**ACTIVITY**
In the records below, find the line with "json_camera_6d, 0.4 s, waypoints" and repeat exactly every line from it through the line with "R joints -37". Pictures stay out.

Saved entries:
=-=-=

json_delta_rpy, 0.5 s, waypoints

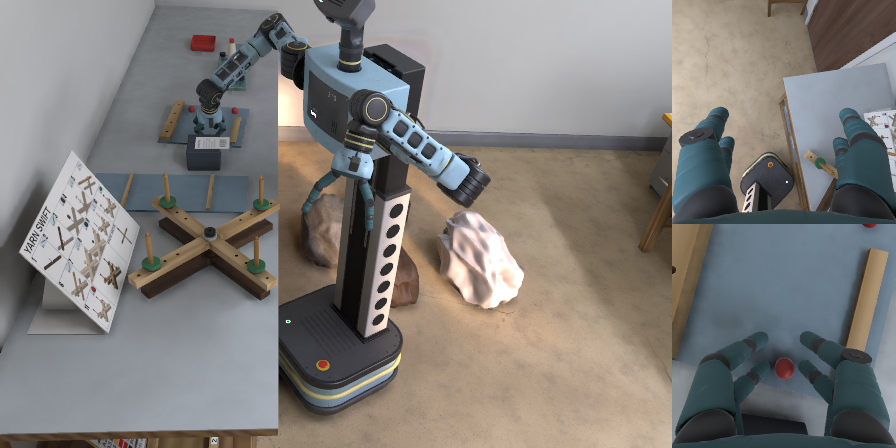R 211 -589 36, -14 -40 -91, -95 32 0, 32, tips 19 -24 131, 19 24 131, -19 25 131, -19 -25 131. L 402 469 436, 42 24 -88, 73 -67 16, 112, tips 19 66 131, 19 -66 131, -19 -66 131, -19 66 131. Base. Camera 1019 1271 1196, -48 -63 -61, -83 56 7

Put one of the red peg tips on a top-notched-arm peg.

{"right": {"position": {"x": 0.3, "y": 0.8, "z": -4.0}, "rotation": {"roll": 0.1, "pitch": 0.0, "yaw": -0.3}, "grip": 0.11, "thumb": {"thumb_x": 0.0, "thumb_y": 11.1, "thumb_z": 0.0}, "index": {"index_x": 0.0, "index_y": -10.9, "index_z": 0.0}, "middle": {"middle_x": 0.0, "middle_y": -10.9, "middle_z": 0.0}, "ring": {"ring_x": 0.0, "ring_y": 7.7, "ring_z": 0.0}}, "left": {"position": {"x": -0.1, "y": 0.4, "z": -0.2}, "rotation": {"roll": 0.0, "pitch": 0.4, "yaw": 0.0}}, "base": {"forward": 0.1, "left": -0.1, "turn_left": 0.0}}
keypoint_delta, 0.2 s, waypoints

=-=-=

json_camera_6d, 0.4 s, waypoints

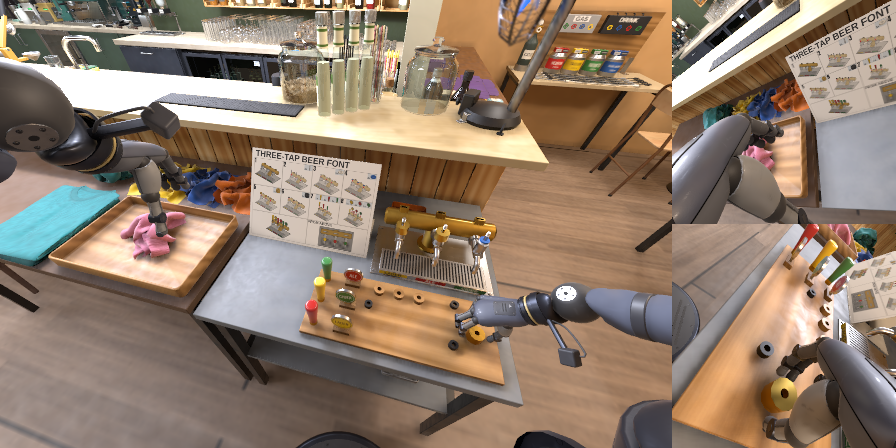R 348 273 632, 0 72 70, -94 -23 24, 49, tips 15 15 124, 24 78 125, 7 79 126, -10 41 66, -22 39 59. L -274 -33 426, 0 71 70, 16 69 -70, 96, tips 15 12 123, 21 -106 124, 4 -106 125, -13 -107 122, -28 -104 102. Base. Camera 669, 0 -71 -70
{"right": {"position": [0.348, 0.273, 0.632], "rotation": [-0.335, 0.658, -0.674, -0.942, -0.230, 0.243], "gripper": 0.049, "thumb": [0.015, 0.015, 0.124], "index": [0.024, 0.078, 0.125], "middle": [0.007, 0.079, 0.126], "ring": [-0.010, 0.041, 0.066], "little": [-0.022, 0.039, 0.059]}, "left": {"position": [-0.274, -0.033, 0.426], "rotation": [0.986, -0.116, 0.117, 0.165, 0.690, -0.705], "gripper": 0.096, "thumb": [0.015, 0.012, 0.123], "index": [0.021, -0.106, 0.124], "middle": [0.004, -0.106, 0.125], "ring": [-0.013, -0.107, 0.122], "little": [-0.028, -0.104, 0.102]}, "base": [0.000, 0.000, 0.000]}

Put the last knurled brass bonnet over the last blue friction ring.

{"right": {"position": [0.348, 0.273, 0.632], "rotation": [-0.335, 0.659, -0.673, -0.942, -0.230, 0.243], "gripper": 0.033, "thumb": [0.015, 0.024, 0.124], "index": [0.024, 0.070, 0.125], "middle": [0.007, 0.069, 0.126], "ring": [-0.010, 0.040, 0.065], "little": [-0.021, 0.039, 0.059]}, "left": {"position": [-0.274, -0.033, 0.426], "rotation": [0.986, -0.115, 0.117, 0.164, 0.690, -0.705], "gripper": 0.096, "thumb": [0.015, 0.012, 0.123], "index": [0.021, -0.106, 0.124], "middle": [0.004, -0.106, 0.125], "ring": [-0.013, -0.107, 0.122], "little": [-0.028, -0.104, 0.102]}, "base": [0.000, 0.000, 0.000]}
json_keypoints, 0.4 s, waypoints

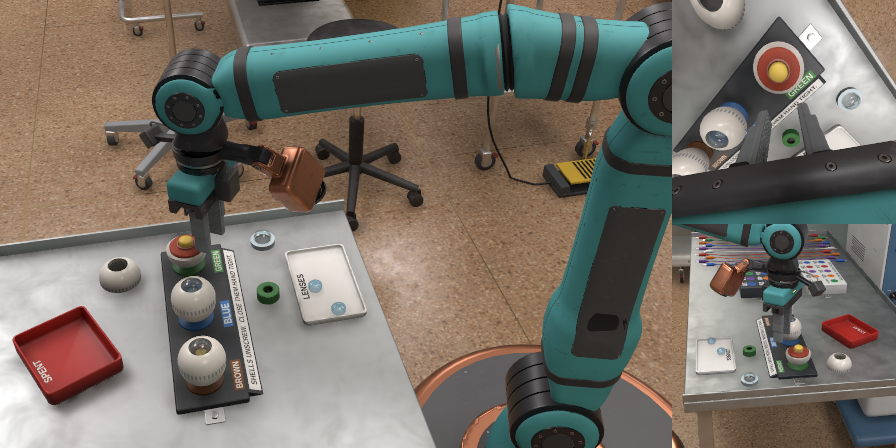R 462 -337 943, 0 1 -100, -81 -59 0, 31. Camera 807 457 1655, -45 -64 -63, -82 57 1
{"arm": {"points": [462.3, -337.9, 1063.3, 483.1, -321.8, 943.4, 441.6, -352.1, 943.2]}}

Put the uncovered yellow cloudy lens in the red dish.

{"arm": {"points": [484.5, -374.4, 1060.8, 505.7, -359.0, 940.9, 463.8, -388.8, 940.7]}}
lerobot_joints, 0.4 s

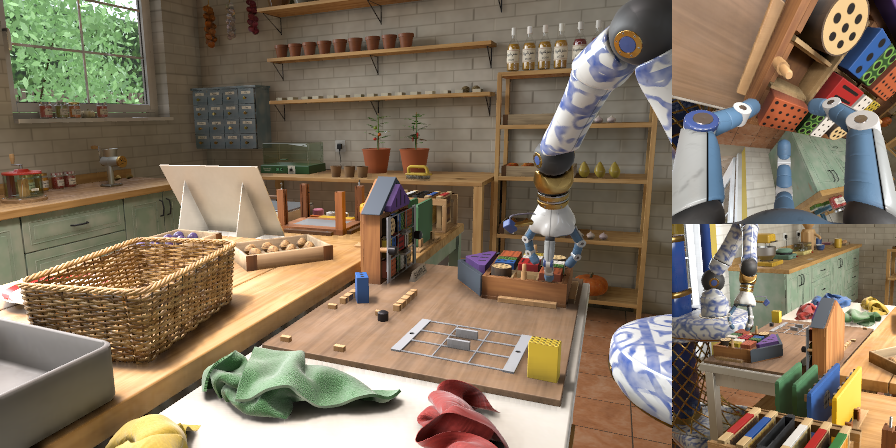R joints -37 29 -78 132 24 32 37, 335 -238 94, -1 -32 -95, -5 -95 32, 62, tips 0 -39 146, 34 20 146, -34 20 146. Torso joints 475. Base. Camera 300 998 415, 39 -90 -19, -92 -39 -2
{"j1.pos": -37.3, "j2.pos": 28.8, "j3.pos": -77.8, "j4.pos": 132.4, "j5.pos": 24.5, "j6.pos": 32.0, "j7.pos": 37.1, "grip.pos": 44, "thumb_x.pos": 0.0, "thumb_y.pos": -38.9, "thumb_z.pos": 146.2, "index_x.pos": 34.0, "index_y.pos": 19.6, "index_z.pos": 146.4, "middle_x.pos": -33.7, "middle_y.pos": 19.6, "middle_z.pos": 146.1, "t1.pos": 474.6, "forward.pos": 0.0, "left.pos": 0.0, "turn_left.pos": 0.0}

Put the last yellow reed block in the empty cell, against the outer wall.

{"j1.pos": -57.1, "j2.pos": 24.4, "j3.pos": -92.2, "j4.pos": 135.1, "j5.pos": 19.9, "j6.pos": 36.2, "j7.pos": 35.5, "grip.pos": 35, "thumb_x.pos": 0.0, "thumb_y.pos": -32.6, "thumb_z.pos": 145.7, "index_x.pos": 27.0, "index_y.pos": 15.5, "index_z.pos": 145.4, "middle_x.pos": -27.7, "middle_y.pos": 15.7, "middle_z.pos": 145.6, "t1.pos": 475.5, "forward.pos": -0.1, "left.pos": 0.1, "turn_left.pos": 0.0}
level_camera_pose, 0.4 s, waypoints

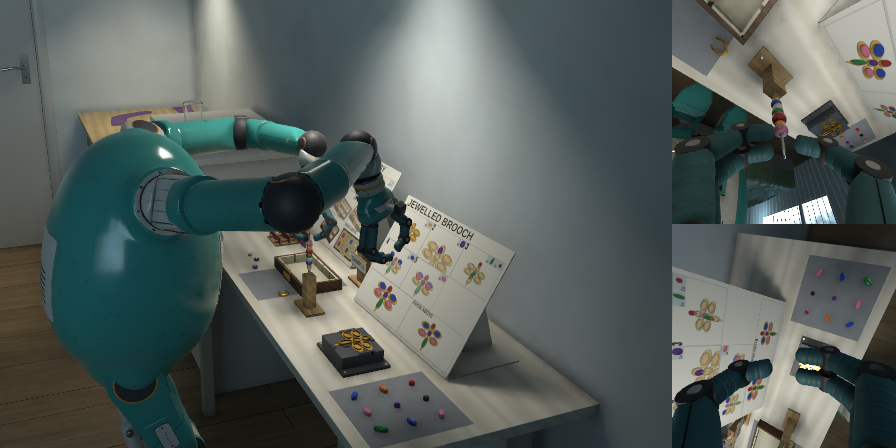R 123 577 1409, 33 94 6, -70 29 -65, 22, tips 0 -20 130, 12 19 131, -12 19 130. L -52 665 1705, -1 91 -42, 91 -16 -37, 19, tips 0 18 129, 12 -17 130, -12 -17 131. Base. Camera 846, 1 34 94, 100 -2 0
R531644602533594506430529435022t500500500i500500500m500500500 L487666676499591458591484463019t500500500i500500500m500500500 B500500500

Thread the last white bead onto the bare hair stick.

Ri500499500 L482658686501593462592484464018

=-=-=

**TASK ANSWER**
json_camera_6d, 0.4 s, waypoints

R 348 273 632, 0 72 70, -94 -23 24, 49, tips 15 15 124, 24 78 125, 7 79 126, -10 41 66, -22 39 59. L -274 -33 426, 0 71 70, 16 69 -70, 96, tips 15 12 123, 21 -106 124, 4 -106 125, -13 -107 122, -28 -104 102. Base. Camera 669, 0 -71 -70
{"right": {"position": [0.348, 0.273, 0.632], "rotation": [-0.335, 0.658, -0.674, -0.942, -0.230, 0.243], "gripper": 0.049, "thumb": [0.015, 0.015, 0.124], "index": [0.024, 0.078, 0.125], "middle": [0.007, 0.079, 0.126], "ring": [-0.010, 0.041, 0.066], "little": [-0.022, 0.039, 0.059]}, "left": {"position": [-0.274, -0.033, 0.426], "rotation": [0.986, -0.116, 0.117, 0.165, 0.690, -0.705], "gripper": 0.096, "thumb": [0.015, 0.012, 0.123], "index": [0.021, -0.106, 0.124], "middle": [0.004, -0.106, 0.125], "ring": [-0.013, -0.107, 0.122], "little": [-0.028, -0.104, 0.102]}, "base": [0.000, 0.000, 0.000]}

Put the last knurled brass bonnet over the last blue friction ring.

{"right": {"position": [0.348, 0.273, 0.632], "rotation": [-0.335, 0.659, -0.673, -0.942, -0.230, 0.243], "gripper": 0.033, "thumb": [0.015, 0.024, 0.124], "index": [0.024, 0.070, 0.125], "middle": [0.007, 0.069, 0.126], "ring": [-0.010, 0.040, 0.065], "little": [-0.021, 0.039, 0.059]}, "left": {"position": [-0.274, -0.033, 0.426], "rotation": [0.986, -0.115, 0.117, 0.164, 0.690, -0.705], "gripper": 0.096, "thumb": [0.015, 0.012, 0.123], "index": [0.021, -0.106, 0.124], "middle": [0.004, -0.106, 0.125], "ring": [-0.013, -0.107, 0.122], "little": [-0.028, -0.104, 0.102]}, "base": [0.000, 0.000, 0.000]}
json_keypoints, 0.4 s, waypoints

R 462 -337 943, 0 1 -100, -81 -59 0, 31. Camera 807 457 1655, -45 -64 -63, -82 57 1
{"arm": {"points": [462.3, -337.9, 1063.3, 483.1, -321.8, 943.4, 441.6, -352.1, 943.2]}}

Put the uncovered yellow cloudy lens in the red dish.

{"arm": {"points": [484.5, -374.4, 1060.8, 505.7, -359.0, 940.9, 463.8, -388.8, 940.7]}}
lerobot_joints, 0.4 s

R joints -37 29 -78 132 24 32 37, 335 -238 94, -1 -32 -95, -5 -95 32, 62, tips 0 -39 146, 34 20 146, -34 20 146. Torso joints 475. Base. Camera 300 998 415, 39 -90 -19, -92 -39 -2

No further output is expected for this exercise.